Everybody has an opinion, and it's the right opinion. I am standing in the grocery store looking at how much splenda costs and reading over the package when a perfect fucking stranger says "don't bother it's not worth it" and walks away. Just mind your own fucking business buddy, I didn't freaking ask. Or how about at work I'm talking to a coworker while eating a caesar salad and out of nowhere she feels the need to comment that lettuce is very hard for the body to break down. Gee thanks for the opinion I didn't want. The bitching about artificial sweeteners and the bullshit people believe about those is basically it's own fratching thread on it's own. My mom went and basically told my entire extended family that I was diabetic and doesn't understand why I may not have wanted this. My aunt saw me looking at one candy and "that's not diabetic" I outright told her repeatedly to mind her own business and she kept taking it as a joke. My dad is diabetic and thinks he's an expert on it, let's just say he's not.
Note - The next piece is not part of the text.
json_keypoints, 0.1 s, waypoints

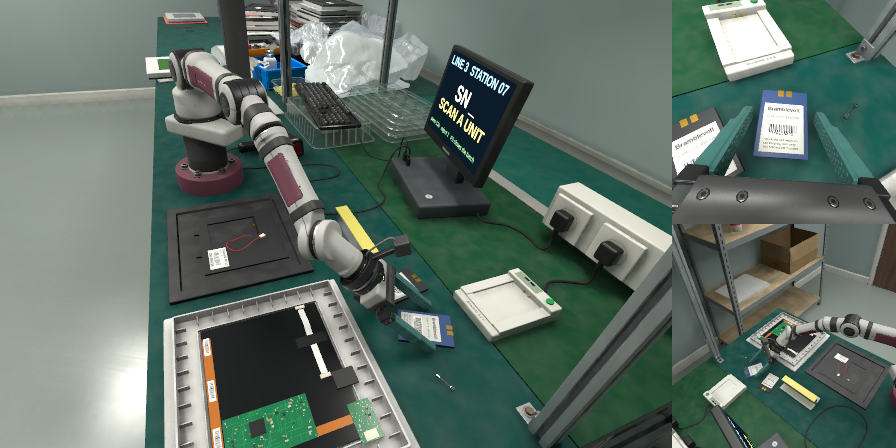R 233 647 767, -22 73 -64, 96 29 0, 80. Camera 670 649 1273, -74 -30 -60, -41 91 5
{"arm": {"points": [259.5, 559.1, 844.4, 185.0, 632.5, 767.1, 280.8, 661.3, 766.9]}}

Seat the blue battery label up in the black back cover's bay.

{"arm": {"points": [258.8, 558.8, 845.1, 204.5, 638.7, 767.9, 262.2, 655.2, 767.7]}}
Everybody argues everything. This is separate from opinion just because it is, don't argue with me about it. If I say I can't eat something just accept it, don't tell me it won't hurt or it's no big deal. If I complain to my mom that my blood sugar is higher than I like she argues with me that no it's a good blood sugar. Further I try to stick a schedule with my eating but she doesn't seem to understand that.
Figuring out my blood sugar: ok here's the thing I'm a student with two part time jobs, I have an insane schedule and it's far from consistent so my fast is not always the same length, it can range from 8-14 hours throughout the week. I understand then that my sugar is going to vary but honestly the best I've been able to get it is a 5.8 and that's with a 4 hour shift at work the previous day and a 14 hour fast. Most mornings I'm in the 6.2-6.8 range. The highest I've been was 7.3 and that involved cake and a piece of fried chicken so it's not like I'm doing terribly but I'd like to get in that 5 range more. I want some leeway is all, I want to have a freaking muffin now and then.
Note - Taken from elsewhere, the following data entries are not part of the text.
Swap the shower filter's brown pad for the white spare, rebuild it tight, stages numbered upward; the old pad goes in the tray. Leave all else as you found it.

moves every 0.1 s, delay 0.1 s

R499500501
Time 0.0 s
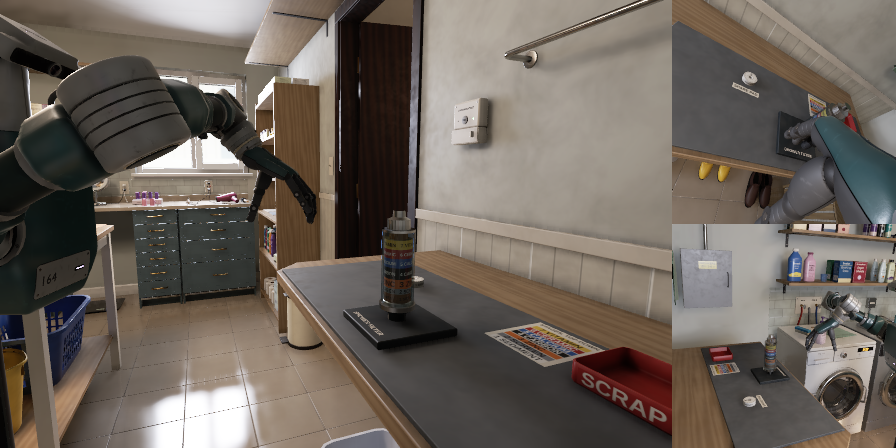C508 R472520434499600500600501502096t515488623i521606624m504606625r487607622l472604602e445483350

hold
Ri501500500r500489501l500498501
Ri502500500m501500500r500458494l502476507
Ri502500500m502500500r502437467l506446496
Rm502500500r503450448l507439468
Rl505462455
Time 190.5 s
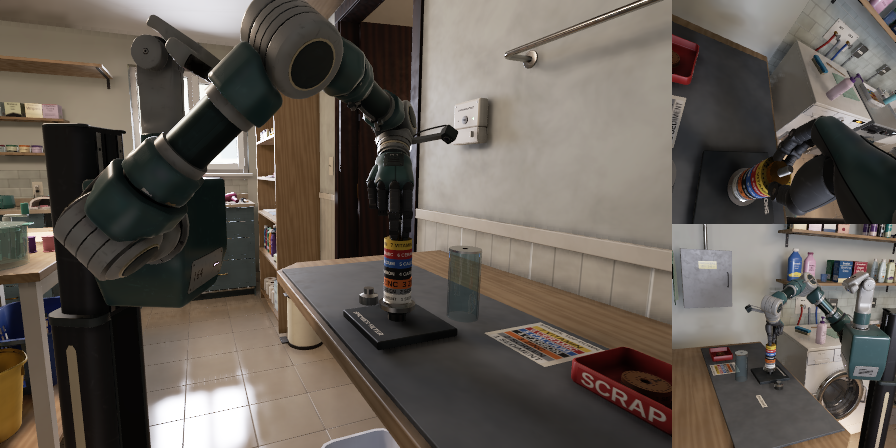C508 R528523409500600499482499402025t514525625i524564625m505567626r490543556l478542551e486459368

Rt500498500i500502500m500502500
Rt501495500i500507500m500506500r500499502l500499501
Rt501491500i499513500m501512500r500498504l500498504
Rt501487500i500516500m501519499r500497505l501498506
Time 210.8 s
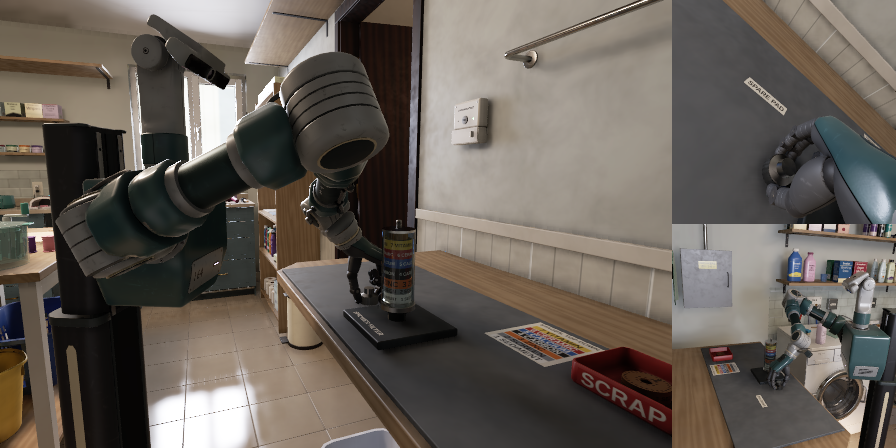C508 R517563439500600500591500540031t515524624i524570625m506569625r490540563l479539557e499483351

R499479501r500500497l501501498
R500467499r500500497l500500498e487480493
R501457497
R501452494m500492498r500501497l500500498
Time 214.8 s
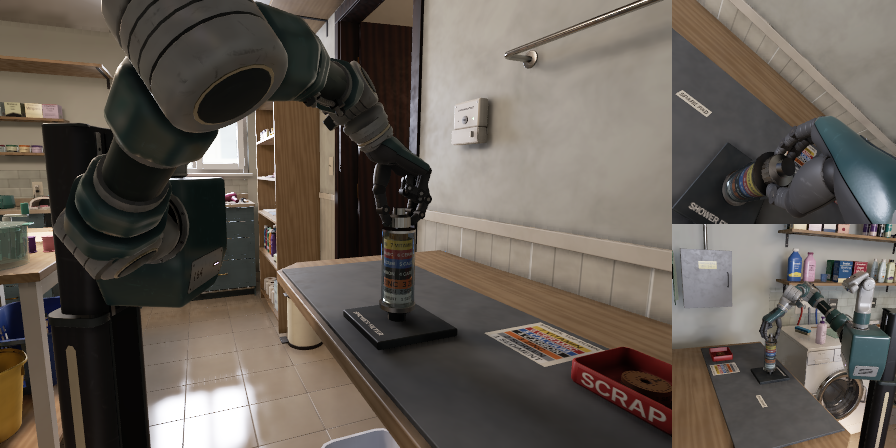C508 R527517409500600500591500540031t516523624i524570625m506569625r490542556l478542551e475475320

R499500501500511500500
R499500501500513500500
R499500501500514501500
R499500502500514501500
The physical activity, ok I am not joining a gym, I'm not explaining why, it just won't work for me. My lifestyle has improved and is making a difference so I don't think a trainer will make that much of a difference and it's just not possible for my situation. I've tried treadmills and it was the most boring experience in my life, I am being more active around the house and summer will equal mowing of the lawn almost daily so it's not a big deal but honestly I'm a grad student working on a thesis.
Cooking, ok I like to cook but it takes time and therefore I try to cook for multiple meals at once but this doesn't work well when everybody eats my food. My mom asked me to put a lasagna on for her for supper for when she got home. I did, however apparently my chicken stirfry looked more appetizing to her so now I don't have a lunch and have to find something other than salad at this school (god I'm sick of salad) that I can eat today. I'm not mad at her, hell she paid for the food but it is really frustrating.